9. Un método no terapéutico para promover la recuperación muscular después del ejercicio en un sujeto, comprendiendo el método la administración de una composición que comprende un péptido que tiene actividad promotora de la síntesis de proteínas del músculo esquelético y hasta 50 aminoácidos y que comprende la SECUENCIA ID NO. 1 o una variante promotora de la síntesis de proteínas del músculo esquelético de la SECUENCIA ID NO.1, que tiene de 1 a 3 alteraciones de aminoácidos en comparación con la SECUENCIA ID NO.1, en la que la o cada alteración de aminoácido se selecciona de inserción, adición, deleción y sustitución de un aminoácido, al sujeto.

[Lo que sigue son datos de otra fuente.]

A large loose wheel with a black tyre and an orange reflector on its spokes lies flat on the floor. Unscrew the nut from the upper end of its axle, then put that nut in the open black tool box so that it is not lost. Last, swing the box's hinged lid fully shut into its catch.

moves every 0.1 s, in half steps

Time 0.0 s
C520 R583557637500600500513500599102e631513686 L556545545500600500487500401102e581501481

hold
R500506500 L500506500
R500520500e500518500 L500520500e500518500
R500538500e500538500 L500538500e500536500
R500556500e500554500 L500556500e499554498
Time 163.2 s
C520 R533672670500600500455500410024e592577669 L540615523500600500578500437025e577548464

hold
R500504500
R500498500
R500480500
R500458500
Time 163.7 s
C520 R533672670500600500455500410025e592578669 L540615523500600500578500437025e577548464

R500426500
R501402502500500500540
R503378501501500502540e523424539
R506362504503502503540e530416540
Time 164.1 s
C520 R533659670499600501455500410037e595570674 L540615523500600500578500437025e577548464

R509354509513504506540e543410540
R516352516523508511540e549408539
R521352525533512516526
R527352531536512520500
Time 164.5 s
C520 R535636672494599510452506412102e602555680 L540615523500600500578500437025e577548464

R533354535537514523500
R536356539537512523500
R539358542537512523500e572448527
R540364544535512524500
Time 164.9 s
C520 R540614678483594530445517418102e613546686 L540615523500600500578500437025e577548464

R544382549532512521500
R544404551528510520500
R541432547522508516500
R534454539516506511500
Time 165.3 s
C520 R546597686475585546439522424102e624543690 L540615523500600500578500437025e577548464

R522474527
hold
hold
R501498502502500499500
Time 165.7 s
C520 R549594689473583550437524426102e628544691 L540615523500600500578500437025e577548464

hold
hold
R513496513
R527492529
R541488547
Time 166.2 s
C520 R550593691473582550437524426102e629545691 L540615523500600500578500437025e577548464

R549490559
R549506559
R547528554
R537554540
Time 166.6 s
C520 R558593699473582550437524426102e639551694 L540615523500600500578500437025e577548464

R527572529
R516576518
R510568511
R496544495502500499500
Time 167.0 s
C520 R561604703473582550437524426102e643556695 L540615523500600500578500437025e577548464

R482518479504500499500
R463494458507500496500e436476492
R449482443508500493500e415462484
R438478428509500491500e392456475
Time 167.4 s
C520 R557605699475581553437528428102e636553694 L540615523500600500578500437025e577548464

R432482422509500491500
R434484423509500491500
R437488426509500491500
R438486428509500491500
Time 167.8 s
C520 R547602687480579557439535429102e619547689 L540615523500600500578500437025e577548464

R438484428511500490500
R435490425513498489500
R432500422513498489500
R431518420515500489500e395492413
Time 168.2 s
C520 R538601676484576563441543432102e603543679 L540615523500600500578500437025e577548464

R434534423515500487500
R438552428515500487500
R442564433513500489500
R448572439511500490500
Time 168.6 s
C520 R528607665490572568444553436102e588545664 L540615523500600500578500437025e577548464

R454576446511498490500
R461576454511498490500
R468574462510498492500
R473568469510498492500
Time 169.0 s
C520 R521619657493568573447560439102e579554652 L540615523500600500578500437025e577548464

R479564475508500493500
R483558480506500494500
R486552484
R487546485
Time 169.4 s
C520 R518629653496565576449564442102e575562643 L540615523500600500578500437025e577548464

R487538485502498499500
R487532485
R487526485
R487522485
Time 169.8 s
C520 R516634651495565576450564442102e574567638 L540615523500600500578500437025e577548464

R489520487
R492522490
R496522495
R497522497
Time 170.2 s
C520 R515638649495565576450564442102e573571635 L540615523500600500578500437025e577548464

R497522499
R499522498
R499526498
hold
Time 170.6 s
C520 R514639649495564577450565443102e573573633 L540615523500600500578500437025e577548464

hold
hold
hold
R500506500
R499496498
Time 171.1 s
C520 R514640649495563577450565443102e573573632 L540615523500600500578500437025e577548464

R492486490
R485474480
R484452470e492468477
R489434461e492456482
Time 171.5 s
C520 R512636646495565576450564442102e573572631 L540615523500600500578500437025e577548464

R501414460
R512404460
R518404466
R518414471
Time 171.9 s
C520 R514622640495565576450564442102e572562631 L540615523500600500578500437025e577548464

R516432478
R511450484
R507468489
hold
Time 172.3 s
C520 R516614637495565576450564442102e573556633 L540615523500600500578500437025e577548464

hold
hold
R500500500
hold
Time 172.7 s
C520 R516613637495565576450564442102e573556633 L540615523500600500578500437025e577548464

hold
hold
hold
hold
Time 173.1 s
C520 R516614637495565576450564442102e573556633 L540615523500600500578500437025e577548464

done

10. Un método no terapéutico para mejorar el rendimiento muscular, comprendiendo el método la administración de una composición que comprende un péptido que tiene actividad promotora de la síntesis de proteínas del músculo esquelético y hasta 50 aminoácidos y que comprende la SECUENCIA ID NO. 1 o una variante promotora de la síntesis de proteínas del músculo esquelético de la SECUENCIA ID NO.1, que tiene de 1 a 3 alteraciones de aminoácidos en comparación con la SECUENCIA ID NO. 1, en la que la o cada alteración de aminoácido se selecciona de inserción, adición, deleción y sustitución de un aminoácido, al sujeto.